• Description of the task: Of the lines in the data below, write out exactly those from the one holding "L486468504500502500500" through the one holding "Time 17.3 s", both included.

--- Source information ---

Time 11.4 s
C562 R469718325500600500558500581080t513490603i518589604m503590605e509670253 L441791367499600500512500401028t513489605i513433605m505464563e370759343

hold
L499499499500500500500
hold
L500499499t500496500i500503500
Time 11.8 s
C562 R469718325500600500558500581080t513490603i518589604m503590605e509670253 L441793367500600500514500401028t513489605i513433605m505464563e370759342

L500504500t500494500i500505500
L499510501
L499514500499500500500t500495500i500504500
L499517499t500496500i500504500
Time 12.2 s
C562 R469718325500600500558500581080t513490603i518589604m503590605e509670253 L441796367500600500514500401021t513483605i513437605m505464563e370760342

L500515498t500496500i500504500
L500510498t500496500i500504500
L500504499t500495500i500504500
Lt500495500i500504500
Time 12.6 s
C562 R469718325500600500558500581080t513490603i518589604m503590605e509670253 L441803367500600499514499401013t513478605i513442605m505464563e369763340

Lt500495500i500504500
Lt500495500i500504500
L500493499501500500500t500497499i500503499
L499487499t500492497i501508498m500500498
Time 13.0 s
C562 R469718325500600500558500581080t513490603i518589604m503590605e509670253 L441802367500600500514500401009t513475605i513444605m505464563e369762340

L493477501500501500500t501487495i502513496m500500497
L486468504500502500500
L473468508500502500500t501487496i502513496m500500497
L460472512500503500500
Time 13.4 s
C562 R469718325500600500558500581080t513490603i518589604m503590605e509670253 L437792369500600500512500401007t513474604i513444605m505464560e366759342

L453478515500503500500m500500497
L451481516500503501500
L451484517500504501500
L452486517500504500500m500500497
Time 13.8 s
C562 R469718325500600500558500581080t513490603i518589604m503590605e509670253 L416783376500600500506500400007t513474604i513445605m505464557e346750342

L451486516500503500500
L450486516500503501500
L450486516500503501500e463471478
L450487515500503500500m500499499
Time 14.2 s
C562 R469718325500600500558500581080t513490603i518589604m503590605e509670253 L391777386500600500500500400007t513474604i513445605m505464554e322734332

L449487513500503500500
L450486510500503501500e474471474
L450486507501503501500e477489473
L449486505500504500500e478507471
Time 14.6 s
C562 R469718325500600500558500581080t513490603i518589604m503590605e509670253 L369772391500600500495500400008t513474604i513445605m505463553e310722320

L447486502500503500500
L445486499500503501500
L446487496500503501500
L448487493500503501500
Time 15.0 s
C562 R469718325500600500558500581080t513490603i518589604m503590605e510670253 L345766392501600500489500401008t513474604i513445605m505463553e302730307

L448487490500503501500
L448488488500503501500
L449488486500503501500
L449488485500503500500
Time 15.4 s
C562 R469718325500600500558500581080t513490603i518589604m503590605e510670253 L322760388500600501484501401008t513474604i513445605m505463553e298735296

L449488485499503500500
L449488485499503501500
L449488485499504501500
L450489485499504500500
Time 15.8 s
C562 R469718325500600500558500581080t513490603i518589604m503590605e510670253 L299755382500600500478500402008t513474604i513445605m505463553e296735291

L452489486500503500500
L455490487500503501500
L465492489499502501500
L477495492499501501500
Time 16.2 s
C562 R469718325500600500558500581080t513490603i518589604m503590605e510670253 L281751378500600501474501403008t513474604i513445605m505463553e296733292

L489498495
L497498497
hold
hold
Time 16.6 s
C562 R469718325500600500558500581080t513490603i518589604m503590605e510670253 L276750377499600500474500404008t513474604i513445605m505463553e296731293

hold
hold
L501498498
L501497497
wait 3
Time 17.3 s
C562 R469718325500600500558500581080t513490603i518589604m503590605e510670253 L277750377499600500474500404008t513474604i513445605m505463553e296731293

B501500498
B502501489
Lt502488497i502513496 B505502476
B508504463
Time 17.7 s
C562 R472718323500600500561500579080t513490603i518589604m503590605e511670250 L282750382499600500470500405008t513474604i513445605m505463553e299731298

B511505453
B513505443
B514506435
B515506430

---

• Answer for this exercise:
L486468504500502500500
L473468508500502500500t501487496i502513496m500500497
L460472512500503500500
Time 13.4 s
C562 R469718325500600500558500581080t513490603i518589604m503590605e509670253 L437792369500600500512500401007t513474604i513444605m505464560e366759342

L453478515500503500500m500500497
L451481516500503501500
L451484517500504501500
L452486517500504500500m500500497
Time 13.8 s
C562 R469718325500600500558500581080t513490603i518589604m503590605e509670253 L416783376500600500506500400007t513474604i513445605m505464557e346750342

L451486516500503500500
L450486516500503501500
L450486516500503501500e463471478
L450487515500503500500m500499499
Time 14.2 s
C562 R469718325500600500558500581080t513490603i518589604m503590605e509670253 L391777386500600500500500400007t513474604i513445605m505464554e322734332

L449487513500503500500
L450486510500503501500e474471474
L450486507501503501500e477489473
L449486505500504500500e478507471
Time 14.6 s
C562 R469718325500600500558500581080t513490603i518589604m503590605e509670253 L369772391500600500495500400008t513474604i513445605m505463553e310722320

L447486502500503500500
L445486499500503501500
L446487496500503501500
L448487493500503501500
Time 15.0 s
C562 R469718325500600500558500581080t513490603i518589604m503590605e510670253 L345766392501600500489500401008t513474604i513445605m505463553e302730307

L448487490500503501500
L448488488500503501500
L449488486500503501500
L449488485500503500500
Time 15.4 s
C562 R469718325500600500558500581080t513490603i518589604m503590605e510670253 L322760388500600501484501401008t513474604i513445605m505463553e298735296

L449488485499503500500
L449488485499503501500
L449488485499504501500
L450489485499504500500
Time 15.8 s
C562 R469718325500600500558500581080t513490603i518589604m503590605e510670253 L299755382500600500478500402008t513474604i513445605m505463553e296735291

L452489486500503500500
L455490487500503501500
L465492489499502501500
L477495492499501501500
Time 16.2 s
C562 R469718325500600500558500581080t513490603i518589604m503590605e510670253 L281751378500600501474501403008t513474604i513445605m505463553e296733292

L489498495
L497498497
hold
hold
Time 16.6 s
C562 R469718325500600500558500581080t513490603i518589604m503590605e510670253 L276750377499600500474500404008t513474604i513445605m505463553e296731293

hold
hold
L501498498
L501497497
wait 3
Time 17.3 s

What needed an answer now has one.